Достаточно появиться мистическому гению, и он увлечет за собой человечество с уже безмерно выросшим телом и душой, которую он преобразует. Он захочет сделать из него новый биологический вид или, точнее, освободить его от необходимости быть рядом: ведь кто говорит «вид», говорит «коллективная неподвижность», а полное существование есть подвижность в индивидуальности. Великое дыхание жизни, пронесшееся по нашей планете, продвинуло развитие организации настолько далеко, насколько это позволяла природа, одновременно податливая и непокорная. Словом «природа», как уже известно, мы обозначаем целостность проявлений потворства и сопротивления, которую жизнь встречает в грубой, необработанной материи, — целостность, которую мы, подобно биологу, рассматриваем так, как будто ей можно приписать намерения. Тело, которое включало в себя ум, производящий орудия, вместе с бахромой интуиции вокруг ума, было самым полным и завершенным из того, что смогла создать природа. Таково было человеческое тело. На этом останавливалась эволюция жизни. Но вот ум, подняв производство своих инструментов до такой степени сложности и совершенства, которую природа (столь непригодная к машиностроению) даже не предвидела, излив в эти машины запасы энергии, о которых природа (столь невежественная в области экономики) даже не помышляла, оснастил нас такими силами, рядом с которыми сила нашего тела едва ли что-нибудь значит; они станут безграничными^.когда наука сможет высвободить силу, которую представляет в конденсированном виде мельчайшая частица весомой материи. Материальное препятствие почти рухнуло. Завтра путь будет свободен, причем в том самом направлении, которое привело жизнь к пункту, в котором она должна была остановиться. И тогда раздастся призыв героя; не все мы последуем за ним, но все мы почувствуем, что должны это сделать, и мы узнаем дорогу, которую мы расширим, если пойдем по ней. Тем самым для всей философии прояснится тайна высшей обязанности: путешествие было начато, пришлось его прервать; отправляясь вновь в дорогу, мы лишь вновь хотим того же, чего уже хотели вначале. Объяснения всегда требует остановка, а не движение.
Но не будем слишком рассчитывать на появление великой, особо одаренной души. При ее отсутствии и другие влияния смогут отвлечь наше внимание от забавляющих нас погремушек и миражей, вокруг которых мы ведем бои.
В самом деле, мы видели, как изобретательский талант с помощью науки предоставил в распоряжение человека энергию, о которой никто не подозревал. Речь шла у нас о физико-химической энергии и о науке, направленной на познание материи. А как же дух?
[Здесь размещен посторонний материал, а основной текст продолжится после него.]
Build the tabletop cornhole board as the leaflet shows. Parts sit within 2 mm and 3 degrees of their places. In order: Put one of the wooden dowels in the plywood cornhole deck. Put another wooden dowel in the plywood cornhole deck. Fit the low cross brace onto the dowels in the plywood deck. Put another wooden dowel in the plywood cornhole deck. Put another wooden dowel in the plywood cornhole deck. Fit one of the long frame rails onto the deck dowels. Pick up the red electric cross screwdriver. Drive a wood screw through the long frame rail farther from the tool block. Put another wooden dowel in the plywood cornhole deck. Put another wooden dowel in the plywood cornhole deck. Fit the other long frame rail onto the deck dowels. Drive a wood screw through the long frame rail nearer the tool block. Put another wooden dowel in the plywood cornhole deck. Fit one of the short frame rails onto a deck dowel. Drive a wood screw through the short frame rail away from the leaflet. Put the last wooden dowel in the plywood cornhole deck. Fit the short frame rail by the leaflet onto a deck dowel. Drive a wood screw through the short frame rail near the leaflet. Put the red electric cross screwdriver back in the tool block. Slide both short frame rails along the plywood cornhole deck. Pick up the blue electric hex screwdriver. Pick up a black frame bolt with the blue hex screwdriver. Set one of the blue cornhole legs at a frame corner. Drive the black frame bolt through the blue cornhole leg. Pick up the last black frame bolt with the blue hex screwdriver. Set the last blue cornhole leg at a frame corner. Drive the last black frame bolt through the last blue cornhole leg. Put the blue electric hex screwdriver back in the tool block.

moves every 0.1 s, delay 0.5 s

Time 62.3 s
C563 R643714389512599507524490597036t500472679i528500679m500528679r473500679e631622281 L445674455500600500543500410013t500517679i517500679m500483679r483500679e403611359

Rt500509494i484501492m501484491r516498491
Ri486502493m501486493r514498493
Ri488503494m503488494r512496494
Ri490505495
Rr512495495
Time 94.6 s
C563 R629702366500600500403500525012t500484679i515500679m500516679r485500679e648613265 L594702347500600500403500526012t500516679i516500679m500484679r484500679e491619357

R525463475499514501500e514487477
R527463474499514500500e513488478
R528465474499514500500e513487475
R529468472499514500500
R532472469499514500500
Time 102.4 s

Изучен ли он настолько глубоко, насколько это возможно? Известно ли, что могло бы дать такое углубленное изучение? Наука занялась прежде всего материей; в течение трех веков у нас не было иного объекта; и сегодня еще, когда к этому слову не присоединяют определительного слова, подразумевается, что речь идет о науке о материи. Причины этого мы когда-то называли. Мы отметили, почему научное исследование материи предшествовало такому же исследованию духа. Необходимо было сделать самое неотложное. Геометрия уже существовала; она была достаточно хорошо развита древними; надо было начать с того, чтобы извлечь из математики все, что она могла дать для объяснение мира, в котором мы живем. Кроме того, было нежелательно начинать с науки о духе: она не пришла бы сама собой к точности, строгости, необходимости доказательства, которые распространились от геометрии к физике, химии и биологии, и ждала, когда эти качества придут к ней. Однако, с другой стороны, позднее появление этой науки не обошлось без потерь. Человеческий ум за это время сумел утвердить благодаря науке и таким образом наделить неоспоримым авторитетом свое обыкновение все видеть в пространстве, все объяснять материей. Возьмем теперь обращение науки к душе. Она создает себе пространственное представление о внутренней жизни; она распространяет на свой новый объект тот образ, который она сохранила от старого: отсюда заблуждения атомистической психологии, которая не принимает во внимание взаимопроникновение состояний сознания; отсюда бесполезные усилия философии, которая стремится постигнуть сознание, не стремясь обнаружить его в длительности. Если речь заходит об отношении души к телу, то путаница оказывается еще более серьезной. Она не только направила на ложный путь метафизику, она отвлекла науку от наблюдения некоторых фактов или, точнее, она помешала родиться некоторым наукам, заранее отвергнутым именем неизвестно какой догмы.